ICW menyesalkan hasil temuan ini, karena ternyata 2 kubu rival yang berkompetisi di dalam pilpres lalu tidak bisa memenuhi aspek transparansi dan akuntabilitas sumber dana kampanyenya masing-masing. Bahkan ICW berpendapat bahwa bisa saja ketidakterbukaan sumber aliran dana inilah salah satu penyebab bibit-bibit korupsi bagi pemerintahan yang terpilih, dan muncul di kemudian hari.
ICW juga mengindikasikan bahwa para penyumbang dana beridentitas fiktif itu, merupakan pihak-pihak yang memiliki relasi dekat dengan pasangan kandidat.
Pendapatan belanja iklan kampanye yang janggal
Koordinator monitoring anggaran ICW, Firdaus Ilyas memaparkan hasil temuan sumber aliran dana kampanye pada pilpres 2014, dari masing-masing capres-cawapres. Menurutnya, pendapatan belanja iklan kampanye Prabowo-Hatta Rajasa tidak wajar, dan terdapat lebih banyak kejanggalan daripada sumber dana pasangan Jokowi-JK.
"Pendapatan belanja iklan pasangan capres-cawapres Prabowo-Hatta, dinilai tidak wajar dan berbeda dengan pasangan Jokowi-JK. Sejumlah temuan kami bahkan ada yang menunjukkan, bahwa identitas penyumbang dana kampanye bagi Prabowo-Hatta itu hampir semuanya berasal dari pihak yang berkantor di Midplaza 2," kata Firdaus di acara diskusi publik ICW, di sebuah hotel di Jalan MH Thamrin, Jakarta Pusat, Senin (15/12).

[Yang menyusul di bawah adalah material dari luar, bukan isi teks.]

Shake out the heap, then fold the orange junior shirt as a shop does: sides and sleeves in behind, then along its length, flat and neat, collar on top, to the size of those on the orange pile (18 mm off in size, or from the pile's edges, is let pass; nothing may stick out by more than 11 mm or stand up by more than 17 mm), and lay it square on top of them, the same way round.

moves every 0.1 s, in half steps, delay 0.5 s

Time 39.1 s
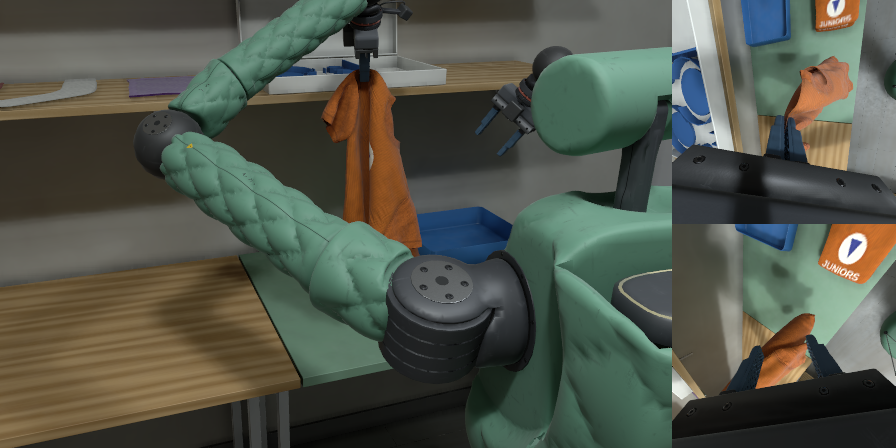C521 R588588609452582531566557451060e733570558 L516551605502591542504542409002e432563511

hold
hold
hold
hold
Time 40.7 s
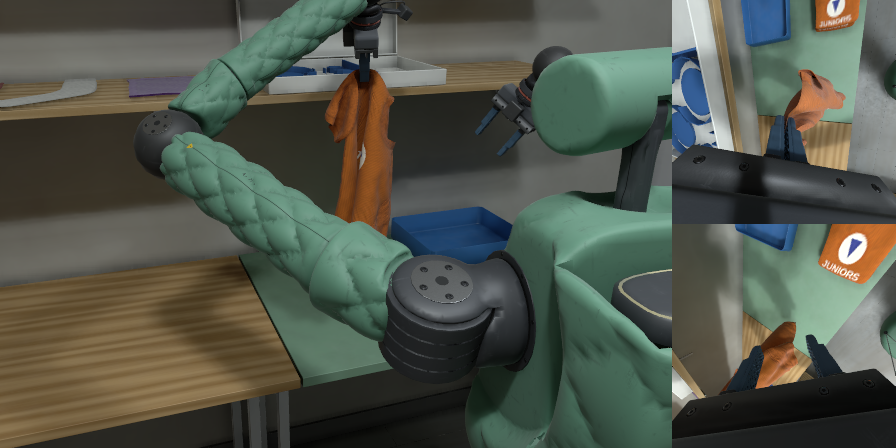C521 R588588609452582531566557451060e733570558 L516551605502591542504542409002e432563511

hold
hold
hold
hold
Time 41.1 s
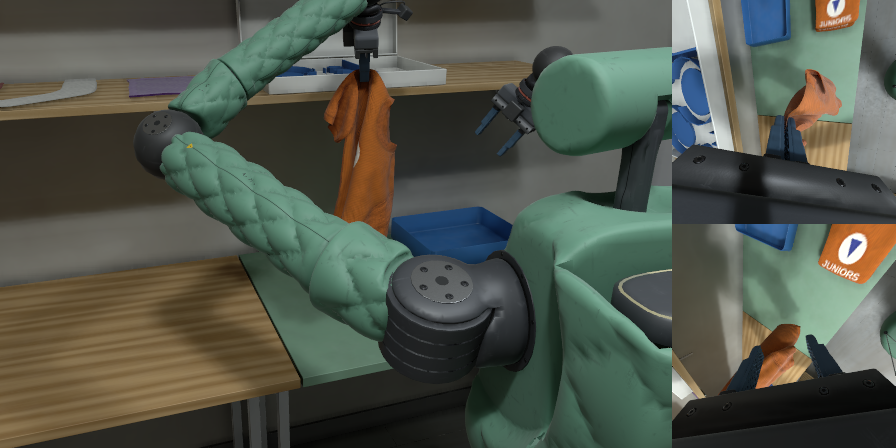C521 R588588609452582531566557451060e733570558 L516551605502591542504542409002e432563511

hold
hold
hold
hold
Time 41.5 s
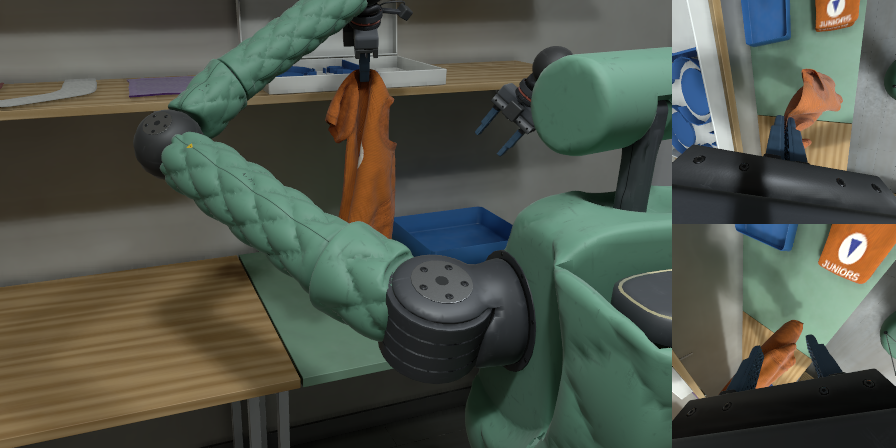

Sementara untuk pasangan Jokowi-JK, ICW menemukan bahwa ada sumber dana belanja iklan kampanye yang janggal, di mana ada sekitar 72 penyumbang tidak melampirkan fotokopi KTP dan NPWP. Hal ini menjadi perhatian bagi ICW, karena jika ditelisik lebih jauh, jumlah sumbangan dari para penyumbang ini jelas berkorelasi dengan komitmen perpajakan dalam kaca mata negara.
Bahkan, di antara sederetan nama penyumbang bagi kesuksesan kampanye Jokowi-JK, ada nama yang terkesan janggal yang ditemukan ICW, dengan nama donatur Nanang Supriyanto, yang tanpa kelengkapan data apapun tapi tercatat memberikan sumbangan sampai sebesar Rp 500 juta kepada pasangan Jokowi-JK.
Kejanggalan penyumbang dana kampanye dari perusahaan atau kelompok
ICW juga merilis data yang menunjukkan sederetan kejanggalan lainnya, berupa ketidaksesuaian antara penyumbang dan jumlah sumbangan. Hal ini diklasifikasikan oleh ICW dengan sejumlah modus, yang dibagi dalam kriteria; 1). Penyumbang Fiktif, 2). Ketidaksesuaian besaran sumbangan dan kemampuan ekonomi si penyumbang, 3). Penyumbang yang mengakui sumbangannya, 4). Penyumbang dengan bukti sumbangan, 5). Menyumbang sesuai nominal, 6). Menyumbang lebih dari sekali, dan 7). Penyumbang yang merupakan relasi bisnis dengan kandidat.
Pasangan Prabowo-Hatta tercatat memiliki 2 data penyumbang fiktif, 2 data penyumbang yang ternyata tidak mempunyai kemampuan secara ekonomi, 3 data tanpa pengakuan dari si penyumbang, 1 data penyumbang tanpa bukti sumbangan, dan 9 data penyumbang yang merupakan relasi dekat dari Prabowo-Hatta.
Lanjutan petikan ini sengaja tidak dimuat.